Surtout quand je pars en direction d'Amqui, ça empire. J'ai envoyé des messages vocaux à certaines personnes pour leur faire des adieux. J'ai fait des adieux à Sourdine, ma chatte, vraiment trop souvent. À voir sa petite face. -Ah, Sourdine! -Mais là, cette fois-là, j'ai encore plus peur que les autres fois. -Pourquoi cette fois-là, t'as plus peur? Parce qu'en cherchant à contacter des clientes de Ginette, j'ai été mise en contact avec une de ses fidèles clientes.

-Ok, intéressant. -Cette femme-là, appelons-la mettons, Nathalie, elle m'a dit que tout, tout ce que Ginette avait prédit à elle, à ses amis, à ses soeurs, tout était arrivé. Elle croit en son don dur comme fer. -C'est pas très rassurant pour quelqu'un qui s'apprête à prendre la route et à qui on a prédit la mort dans un accident de voiture. -Non. Puis en même temps, je ne sais pas à quoi je m'attendais. C'est une personne qui l'adore.

Je vais te lire juste une petite partie de notre discussion, là, pendant mon « pré-bad trip ». Le moment où j'ai vraiment commencé à paniquer gravement, c'est quand elle m'a dit : « tu sais, on peut changer les choses, certaines choses, mais pas les décès. -Ah ben voyons! -Ouais, fait que là, j'ai répondu : « Ok, tu penses que comme... les décès sont destinés pour arriver ? » Donc là, elle m'a dit : « Oui, mais c'est mon opinion. Comme...

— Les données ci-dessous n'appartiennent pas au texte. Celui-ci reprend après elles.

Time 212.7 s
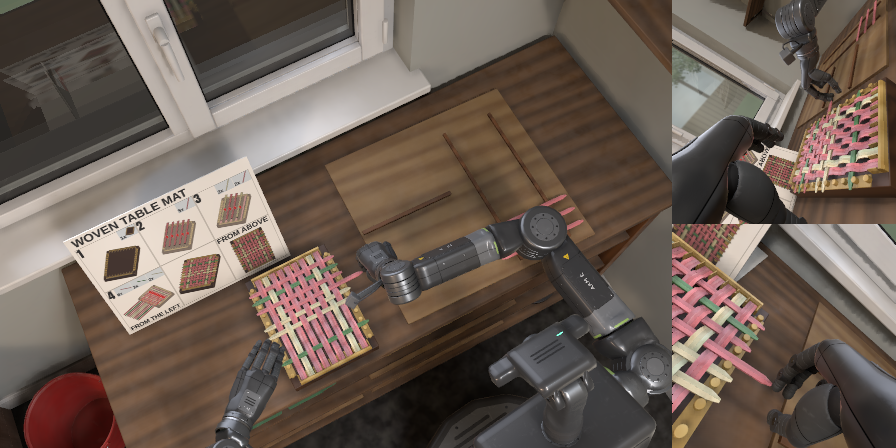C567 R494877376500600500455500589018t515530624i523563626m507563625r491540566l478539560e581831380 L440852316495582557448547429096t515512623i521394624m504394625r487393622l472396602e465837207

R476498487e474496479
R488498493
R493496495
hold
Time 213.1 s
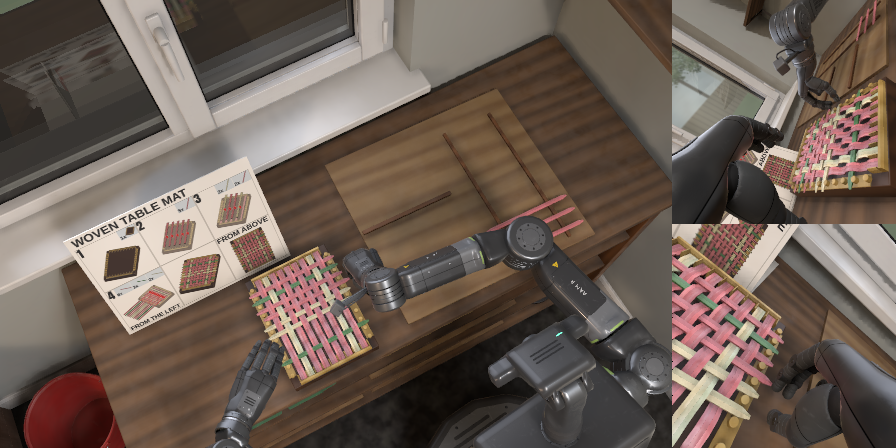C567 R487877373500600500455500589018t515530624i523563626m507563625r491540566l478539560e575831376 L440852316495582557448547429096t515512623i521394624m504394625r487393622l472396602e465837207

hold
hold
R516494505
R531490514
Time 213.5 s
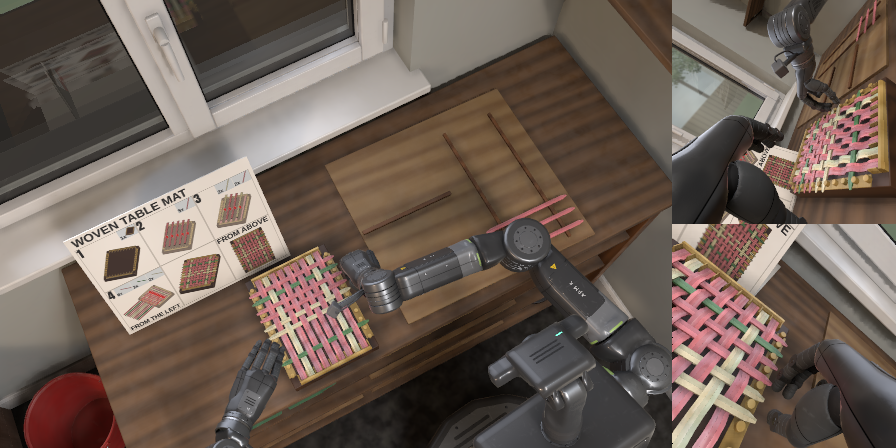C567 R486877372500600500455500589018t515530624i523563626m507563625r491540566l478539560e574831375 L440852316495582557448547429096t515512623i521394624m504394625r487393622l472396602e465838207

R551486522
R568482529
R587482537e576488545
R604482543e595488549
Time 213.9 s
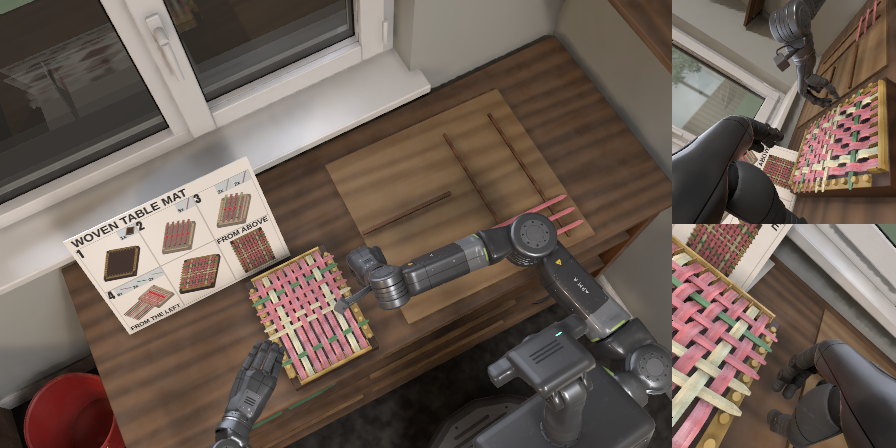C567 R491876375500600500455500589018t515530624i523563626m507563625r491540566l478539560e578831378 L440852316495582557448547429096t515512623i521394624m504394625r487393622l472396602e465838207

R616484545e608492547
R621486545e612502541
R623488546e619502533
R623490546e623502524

« C'est écrit et tu ne pourras jamais changer ça. » Ça m'a mis dans un état de désarroi vraiment intense. Je tremblais, j'étais en panique totale. Dans ma tête, je suis comme : « Ok, là, je me dirige vers la mort. C'est la mort, c'est mon dernier voyage. » -Je ne pense pas que tu aurais dû parler à Nathalie avant de partir, Vanessa. Là, j'espère que tu n'es pas partie seule à Amqui. Il fallait que tu sois bien entourée accompagnée pour faire la route, parce que c'est combien de temps,

Montréal-Amqui ? -6h30, mais ça c'est d'une traite. On s'entend qu'on arrête un peu, mettre du gaz, puis faire un petit besoin... 7h. -Ok, ok. Donc tu es partie avec qui? Donc je suis partie avec le réalisateur, François Desrochers, qui réalisait le balado, puis qui documentait l'histoire avec moi. Puis avec Evaloup, une de mes amies, avec qui j'ai un lien très fort,

très particulier. Puis Evaloup, c'est qu'elle a vraiment un intérêt aussi pour la médiumité, la clairvoyance, la voyance, les rêves prémonitoires. Elle a 22 tarots à la maison, sa mère, c'est une voyante... -Donc c'était comme un équilibre intéressant avec François Desrochers, que moi je connais bien, qui a peut-être moins de croyances, et Evaloup, qui en a pas mal plus. -Oui, exactement. (François, Evaloup, Vanessa) Ok, c'est un départ!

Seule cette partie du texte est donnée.